Future Directions: Pre-registered, adequately powered, controlled studies with standardized, validated psychosocial outcomes and ≥12-month follow-up are needed to inform counseling and policy.

3. Efficacy and Safety of Ruxolitinib Cream in Vitiligo by Patient Characteristic Subgroups: Descriptive Pooled Analysis From Two Phase 3 Studies.

52.5Level IICohortDermatology and therapy · 2025PMID: 40156697

Pooled phase 3 post hoc analysis (n=674) showed that 50.3% of continuous ruxolitinib users achieved F-VASI75 at Week 52 versus 28.2% after crossover, with consistent efficacy across age, sex, Fitzpatrick type, disease duration/stability, and prior treatment. Safety and treatment-related AE rates were similar across subgroups.

Impact: Supports broad applicability of topical JAK1/2 inhibition for vitiligo repigmentation across diverse patient profiles, informing equitable access and counseling.

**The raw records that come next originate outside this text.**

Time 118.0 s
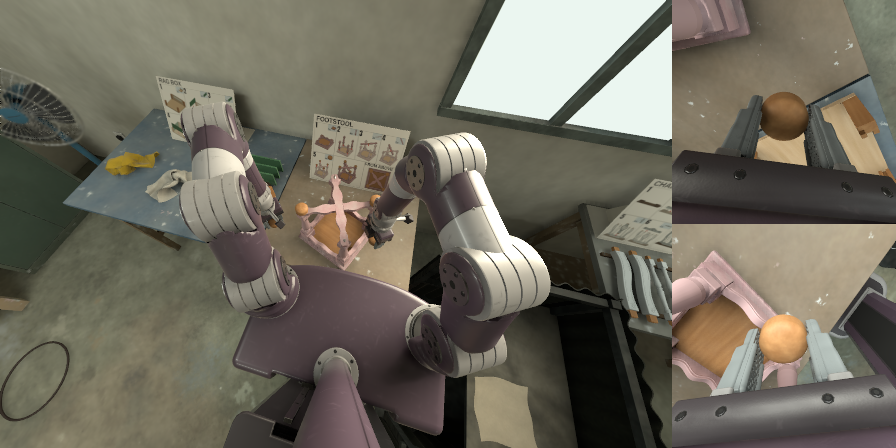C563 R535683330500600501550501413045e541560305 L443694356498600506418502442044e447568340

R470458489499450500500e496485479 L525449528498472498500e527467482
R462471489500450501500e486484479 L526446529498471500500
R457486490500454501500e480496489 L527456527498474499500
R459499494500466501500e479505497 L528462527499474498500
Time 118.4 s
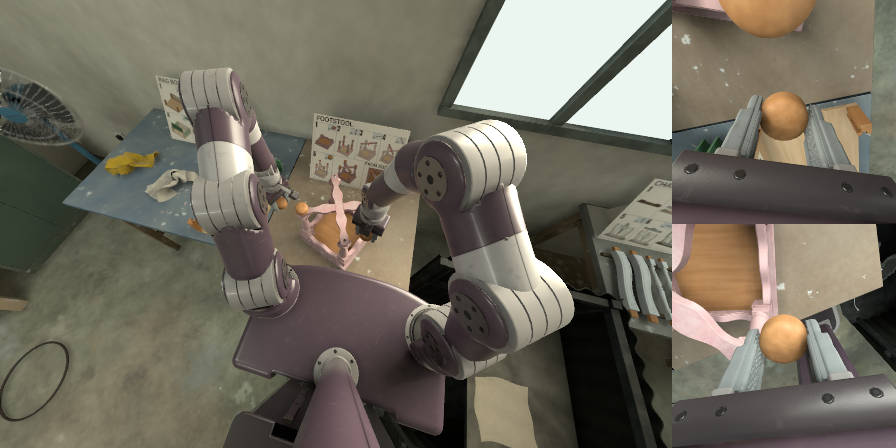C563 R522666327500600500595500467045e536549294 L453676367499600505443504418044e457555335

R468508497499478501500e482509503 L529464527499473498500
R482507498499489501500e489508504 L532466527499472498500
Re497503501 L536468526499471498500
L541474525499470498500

Clinical Implications: Topical ruxolitinib can be considered across adolescent and adult patients regardless of demographics or baseline disease features; clinicians should set expectations for a year-long course and monitor for generally mild AEs.

Key Findings

  • At Week 52, F-VASI75 was achieved by 50.3% with continuous ruxolitinib vs 28.2% after crossover from vehicle
  • Efficacy observed across subgroups by age, sex, Fitzpatrick skin type, disease duration/stability, and prior treatment
  • TEAEs in 52.1% and treatment-related AEs in 13.7%, with similar rates across demographics

Methodological Strengths

  • Large pooled dataset from two phase 3 randomized trials with standardized outcome (F-VASI)
  • One-year follow-up enables assessment of sustained repigmentation

Limitations

  • Post hoc, descriptive subgroup analyses without multiplicity control
  • Crossover design after Week 24 complicates comparative inference at Week 52

Future Directions: Prospective stratified trials and real-world studies should confirm subgroup effects, durability beyond 1 year, and optimize combination regimens (e.g., phototherapy).